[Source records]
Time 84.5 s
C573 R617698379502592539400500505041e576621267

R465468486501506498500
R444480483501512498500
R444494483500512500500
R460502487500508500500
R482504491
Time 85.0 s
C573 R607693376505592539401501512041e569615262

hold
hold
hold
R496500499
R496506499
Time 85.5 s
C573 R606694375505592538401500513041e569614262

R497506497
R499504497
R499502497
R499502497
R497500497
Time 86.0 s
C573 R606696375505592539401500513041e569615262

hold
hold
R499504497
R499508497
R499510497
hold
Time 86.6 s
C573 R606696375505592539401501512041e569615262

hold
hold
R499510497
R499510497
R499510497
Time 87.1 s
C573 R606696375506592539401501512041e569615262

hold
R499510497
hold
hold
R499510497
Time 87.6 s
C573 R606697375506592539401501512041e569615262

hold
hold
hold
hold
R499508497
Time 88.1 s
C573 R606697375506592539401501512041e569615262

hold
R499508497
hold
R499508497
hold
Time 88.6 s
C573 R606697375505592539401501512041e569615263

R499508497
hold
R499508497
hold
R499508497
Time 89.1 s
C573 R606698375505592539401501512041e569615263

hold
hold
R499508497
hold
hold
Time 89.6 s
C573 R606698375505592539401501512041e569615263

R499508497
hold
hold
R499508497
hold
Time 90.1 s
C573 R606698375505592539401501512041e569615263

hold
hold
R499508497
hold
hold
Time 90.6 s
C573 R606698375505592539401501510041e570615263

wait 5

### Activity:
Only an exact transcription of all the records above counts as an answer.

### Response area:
Time 84.5 s
C573 R617698379502592539400500505041e576621267

R465468486501506498500
R444480483501512498500
R444494483500512500500
R460502487500508500500
R482504491
Time 85.0 s
C573 R607693376505592539401501512041e569615262

hold
hold
hold
R496500499
R496506499
Time 85.5 s
C573 R606694375505592538401500513041e569614262

R497506497
R499504497
R499502497
R499502497
R497500497
Time 86.0 s
C573 R606696375505592539401500513041e569615262

hold
hold
R499504497
R499508497
R499510497
hold
Time 86.6 s
C573 R606696375505592539401501512041e569615262

hold
hold
R499510497
R499510497
R499510497
Time 87.1 s
C573 R606696375506592539401501512041e569615262

hold
R499510497
hold
hold
R499510497
Time 87.6 s
C573 R606697375506592539401501512041e569615262

hold
hold
hold
hold
R499508497
Time 88.1 s
C573 R606697375506592539401501512041e569615262

hold
R499508497
hold
R499508497
hold
Time 88.6 s
C573 R606697375505592539401501512041e569615263

R499508497
hold
R499508497
hold
R499508497
Time 89.1 s
C573 R606698375505592539401501512041e569615263

hold
hold
R499508497
hold
hold
Time 89.6 s
C573 R606698375505592539401501512041e569615263

R499508497
hold
hold
R499508497
hold
Time 90.1 s
C573 R606698375505592539401501512041e569615263

hold
hold
R499508497
hold
hold
Time 90.6 s
C573 R606698375505592539401501510041e570615263

wait 5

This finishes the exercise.